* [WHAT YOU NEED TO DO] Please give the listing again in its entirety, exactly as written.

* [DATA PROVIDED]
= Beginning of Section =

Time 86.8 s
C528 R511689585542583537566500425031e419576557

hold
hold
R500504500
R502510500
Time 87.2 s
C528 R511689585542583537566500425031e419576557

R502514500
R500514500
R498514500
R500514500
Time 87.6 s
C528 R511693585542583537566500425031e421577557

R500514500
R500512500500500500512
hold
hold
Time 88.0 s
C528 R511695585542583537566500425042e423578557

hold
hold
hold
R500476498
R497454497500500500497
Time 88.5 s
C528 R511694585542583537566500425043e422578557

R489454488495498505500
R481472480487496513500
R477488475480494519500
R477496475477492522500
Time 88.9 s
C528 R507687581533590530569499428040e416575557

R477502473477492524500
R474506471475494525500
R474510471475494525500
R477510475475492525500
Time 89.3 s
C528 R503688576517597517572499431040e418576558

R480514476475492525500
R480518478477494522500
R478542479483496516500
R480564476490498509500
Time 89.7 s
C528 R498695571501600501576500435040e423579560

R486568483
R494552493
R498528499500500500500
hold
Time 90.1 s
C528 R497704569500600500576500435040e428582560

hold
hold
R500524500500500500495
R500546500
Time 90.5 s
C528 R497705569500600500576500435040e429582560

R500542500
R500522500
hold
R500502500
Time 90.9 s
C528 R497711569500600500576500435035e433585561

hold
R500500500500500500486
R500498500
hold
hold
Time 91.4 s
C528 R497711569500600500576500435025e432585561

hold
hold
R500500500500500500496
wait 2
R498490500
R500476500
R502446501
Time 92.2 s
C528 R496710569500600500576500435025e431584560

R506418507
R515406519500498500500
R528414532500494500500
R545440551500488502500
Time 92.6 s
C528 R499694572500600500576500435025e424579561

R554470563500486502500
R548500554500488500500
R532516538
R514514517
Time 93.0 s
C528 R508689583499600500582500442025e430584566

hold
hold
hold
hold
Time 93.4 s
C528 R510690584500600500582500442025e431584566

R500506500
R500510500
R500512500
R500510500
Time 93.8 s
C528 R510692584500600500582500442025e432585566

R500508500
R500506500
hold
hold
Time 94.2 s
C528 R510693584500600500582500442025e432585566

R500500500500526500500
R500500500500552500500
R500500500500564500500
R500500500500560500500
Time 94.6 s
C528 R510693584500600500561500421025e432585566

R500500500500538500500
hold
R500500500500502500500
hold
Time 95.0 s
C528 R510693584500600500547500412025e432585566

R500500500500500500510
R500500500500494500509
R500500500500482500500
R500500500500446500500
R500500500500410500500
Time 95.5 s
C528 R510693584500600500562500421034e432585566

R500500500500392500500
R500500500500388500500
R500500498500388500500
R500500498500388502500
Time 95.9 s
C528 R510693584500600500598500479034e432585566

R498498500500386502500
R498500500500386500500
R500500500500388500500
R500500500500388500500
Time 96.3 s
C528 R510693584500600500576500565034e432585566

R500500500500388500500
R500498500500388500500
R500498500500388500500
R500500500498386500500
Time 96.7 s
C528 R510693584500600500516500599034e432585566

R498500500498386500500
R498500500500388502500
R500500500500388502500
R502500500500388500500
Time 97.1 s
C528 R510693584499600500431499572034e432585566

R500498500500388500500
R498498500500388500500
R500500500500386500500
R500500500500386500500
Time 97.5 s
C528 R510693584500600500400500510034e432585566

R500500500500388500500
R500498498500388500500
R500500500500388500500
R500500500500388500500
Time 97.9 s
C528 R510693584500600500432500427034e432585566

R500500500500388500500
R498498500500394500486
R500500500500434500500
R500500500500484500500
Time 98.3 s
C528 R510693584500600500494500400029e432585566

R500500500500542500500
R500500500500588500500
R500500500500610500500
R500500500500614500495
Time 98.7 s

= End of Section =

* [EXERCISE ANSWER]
Time 86.8 s
C528 R511689585542583537566500425031e419576557

hold
hold
R500504500
R502510500
Time 87.2 s
C528 R511689585542583537566500425031e419576557

R502514500
R500514500
R498514500
R500514500
Time 87.6 s
C528 R511693585542583537566500425031e421577557

R500514500
R500512500500500500512
hold
hold
Time 88.0 s
C528 R511695585542583537566500425042e423578557

hold
hold
hold
R500476498
R497454497500500500497
Time 88.5 s
C528 R511694585542583537566500425043e422578557

R489454488495498505500
R481472480487496513500
R477488475480494519500
R477496475477492522500
Time 88.9 s
C528 R507687581533590530569499428040e416575557

R477502473477492524500
R474506471475494525500
R474510471475494525500
R477510475475492525500
Time 89.3 s
C528 R503688576517597517572499431040e418576558

R480514476475492525500
R480518478477494522500
R478542479483496516500
R480564476490498509500
Time 89.7 s
C528 R498695571501600501576500435040e423579560

R486568483
R494552493
R498528499500500500500
hold
Time 90.1 s
C528 R497704569500600500576500435040e428582560

hold
hold
R500524500500500500495
R500546500
Time 90.5 s
C528 R497705569500600500576500435040e429582560

R500542500
R500522500
hold
R500502500
Time 90.9 s
C528 R497711569500600500576500435035e433585561

hold
R500500500500500500486
R500498500
hold
hold
Time 91.4 s
C528 R497711569500600500576500435025e432585561

hold
hold
R500500500500500500496
wait 2
R498490500
R500476500
R502446501
Time 92.2 s
C528 R496710569500600500576500435025e431584560

R506418507
R515406519500498500500
R528414532500494500500
R545440551500488502500
Time 92.6 s
C528 R499694572500600500576500435025e424579561

R554470563500486502500
R548500554500488500500
R532516538
R514514517
Time 93.0 s
C528 R508689583499600500582500442025e430584566

hold
hold
hold
hold
Time 93.4 s
C528 R510690584500600500582500442025e431584566

R500506500
R500510500
R500512500
R500510500
Time 93.8 s
C528 R510692584500600500582500442025e432585566

R500508500
R500506500
hold
hold
Time 94.2 s
C528 R510693584500600500582500442025e432585566

R500500500500526500500
R500500500500552500500
R500500500500564500500
R500500500500560500500
Time 94.6 s
C528 R510693584500600500561500421025e432585566

R500500500500538500500
hold
R500500500500502500500
hold
Time 95.0 s
C528 R510693584500600500547500412025e432585566

R500500500500500500510
R500500500500494500509
R500500500500482500500
R500500500500446500500
R500500500500410500500
Time 95.5 s
C528 R510693584500600500562500421034e432585566

R500500500500392500500
R500500500500388500500
R500500498500388500500
R500500498500388502500
Time 95.9 s
C528 R510693584500600500598500479034e432585566

R498498500500386502500
R498500500500386500500
R500500500500388500500
R500500500500388500500
Time 96.3 s
C528 R510693584500600500576500565034e432585566

R500500500500388500500
R500498500500388500500
R500498500500388500500
R500500500498386500500
Time 96.7 s
C528 R510693584500600500516500599034e432585566

R498500500498386500500
R498500500500388502500
R500500500500388502500
R502500500500388500500
Time 97.1 s
C528 R510693584499600500431499572034e432585566

R500498500500388500500
R498498500500388500500
R500500500500386500500
R500500500500386500500
Time 97.5 s
C528 R510693584500600500400500510034e432585566

R500500500500388500500
R500498498500388500500
R500500500500388500500
R500500500500388500500
Time 97.9 s
C528 R510693584500600500432500427034e432585566

R500500500500388500500
R498498500500394500486
R500500500500434500500
R500500500500484500500
Time 98.3 s
C528 R510693584500600500494500400029e432585566

R500500500500542500500
R500500500500588500500
R500500500500610500500
R500500500500614500495
Time 98.7 s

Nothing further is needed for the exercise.